Jon Heron posted on Friday, August 04, 2017  2:18 am



Bengt, the lightbulb went on (or the coffee took effect) and I twigged the subtlety of what you were saying. We probably don't want to derive effects for Y_c2, Y_c3, Y_c4 relative to some reference outcome category Y_c1, we want to examine Y_c2 in reference to its complement and then again with the other outcome levels. I suspect both are useful, but only one may permit a causal interpretation which is ultimately what we seek. 

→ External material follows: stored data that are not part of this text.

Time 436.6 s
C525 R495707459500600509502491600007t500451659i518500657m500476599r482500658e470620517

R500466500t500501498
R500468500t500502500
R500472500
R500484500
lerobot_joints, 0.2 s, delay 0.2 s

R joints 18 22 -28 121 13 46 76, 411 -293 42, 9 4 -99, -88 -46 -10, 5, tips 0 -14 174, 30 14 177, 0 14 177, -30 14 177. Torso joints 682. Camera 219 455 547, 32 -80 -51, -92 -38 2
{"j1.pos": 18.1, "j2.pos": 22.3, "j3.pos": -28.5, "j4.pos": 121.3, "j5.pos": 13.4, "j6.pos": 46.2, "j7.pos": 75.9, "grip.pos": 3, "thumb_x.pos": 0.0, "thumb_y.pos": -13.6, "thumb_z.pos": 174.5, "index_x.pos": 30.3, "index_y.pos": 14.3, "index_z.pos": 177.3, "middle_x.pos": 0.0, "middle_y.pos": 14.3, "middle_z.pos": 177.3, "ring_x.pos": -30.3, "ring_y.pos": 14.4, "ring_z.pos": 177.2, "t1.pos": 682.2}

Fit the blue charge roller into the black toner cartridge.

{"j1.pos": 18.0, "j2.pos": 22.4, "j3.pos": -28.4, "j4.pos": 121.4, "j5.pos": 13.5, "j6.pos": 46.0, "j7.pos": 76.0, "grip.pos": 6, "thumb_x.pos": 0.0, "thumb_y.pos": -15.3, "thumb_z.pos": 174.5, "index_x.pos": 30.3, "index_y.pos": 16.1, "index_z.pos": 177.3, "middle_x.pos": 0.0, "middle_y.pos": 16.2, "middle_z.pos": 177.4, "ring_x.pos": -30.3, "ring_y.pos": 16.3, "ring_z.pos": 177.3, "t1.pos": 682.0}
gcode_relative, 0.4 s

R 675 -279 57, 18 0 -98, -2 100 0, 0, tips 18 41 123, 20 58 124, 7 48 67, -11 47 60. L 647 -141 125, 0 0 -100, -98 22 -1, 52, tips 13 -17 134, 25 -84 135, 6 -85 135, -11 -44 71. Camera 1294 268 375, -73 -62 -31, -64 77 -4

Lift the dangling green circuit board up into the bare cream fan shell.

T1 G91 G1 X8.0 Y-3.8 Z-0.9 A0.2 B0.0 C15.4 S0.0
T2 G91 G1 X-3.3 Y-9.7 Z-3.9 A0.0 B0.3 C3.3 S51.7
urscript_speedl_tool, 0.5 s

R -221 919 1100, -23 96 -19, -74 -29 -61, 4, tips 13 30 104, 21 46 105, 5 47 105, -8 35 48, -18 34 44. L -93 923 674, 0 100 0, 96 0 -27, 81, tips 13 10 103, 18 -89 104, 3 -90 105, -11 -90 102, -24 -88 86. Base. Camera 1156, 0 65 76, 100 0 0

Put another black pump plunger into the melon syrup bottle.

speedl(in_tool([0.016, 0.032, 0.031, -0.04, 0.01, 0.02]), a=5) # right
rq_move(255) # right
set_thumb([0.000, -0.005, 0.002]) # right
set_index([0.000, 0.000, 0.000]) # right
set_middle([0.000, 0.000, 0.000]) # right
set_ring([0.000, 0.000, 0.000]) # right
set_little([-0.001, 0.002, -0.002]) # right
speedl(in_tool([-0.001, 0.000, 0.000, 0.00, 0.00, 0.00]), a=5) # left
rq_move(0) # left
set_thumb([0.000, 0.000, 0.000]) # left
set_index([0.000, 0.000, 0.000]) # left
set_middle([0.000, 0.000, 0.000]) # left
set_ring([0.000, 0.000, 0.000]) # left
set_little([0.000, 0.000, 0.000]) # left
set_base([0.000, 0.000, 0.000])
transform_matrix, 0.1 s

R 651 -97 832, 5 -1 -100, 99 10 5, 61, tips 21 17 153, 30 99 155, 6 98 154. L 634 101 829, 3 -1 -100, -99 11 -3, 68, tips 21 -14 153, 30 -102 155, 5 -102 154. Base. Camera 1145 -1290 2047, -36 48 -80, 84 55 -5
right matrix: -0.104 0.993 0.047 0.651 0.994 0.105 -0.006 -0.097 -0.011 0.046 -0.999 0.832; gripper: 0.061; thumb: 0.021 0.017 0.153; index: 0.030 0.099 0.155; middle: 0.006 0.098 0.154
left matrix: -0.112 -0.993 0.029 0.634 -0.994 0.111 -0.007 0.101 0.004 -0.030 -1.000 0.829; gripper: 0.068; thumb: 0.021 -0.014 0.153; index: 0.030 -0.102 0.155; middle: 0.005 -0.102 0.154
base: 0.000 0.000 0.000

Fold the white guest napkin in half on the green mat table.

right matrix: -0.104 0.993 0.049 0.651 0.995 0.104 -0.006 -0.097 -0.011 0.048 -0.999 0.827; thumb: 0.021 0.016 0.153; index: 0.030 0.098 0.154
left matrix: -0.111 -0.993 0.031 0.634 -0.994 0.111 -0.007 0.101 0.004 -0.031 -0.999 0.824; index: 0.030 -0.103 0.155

Jon Heron posted on Wednesday, August 23, 2017  4:54 am



Well we continue to make progress as well as uncovering further aspects we do not understand. On a positive note it was fairly trivial to reparameterize the nominalY model to produce "proper" oddsratios and these we found to agree with those from a succession of binarylogistic models, so there is a simpler solution unless Y is both nominal AND latent. However we are now grappling with what appears to be little more than conventions. For binary M/Binary Y, Tyler's 4way decomp (and indeed his 2way which is used to estimate the PNIE/TNDE produced by Stata's paramed routine) relies on the rare outcome assumption and makes some approximations such that the total effect yielded by summing across the 4 (or 2) decomposed components does not equal that from a simple Y on X model. In contrast, in Mplus, PNIE+TNDE does indeed perfectly reproduce the Y on X total effect. I note that Bengt refers to Pearl 2011 where I see that it states (p3) that probit/logistic assumptions are not needed, merely arithmetic. This begs the question why not do it Bengt's/Pearl's way? The inability to replicate results across packages due to this is certainly proving a hinderance. 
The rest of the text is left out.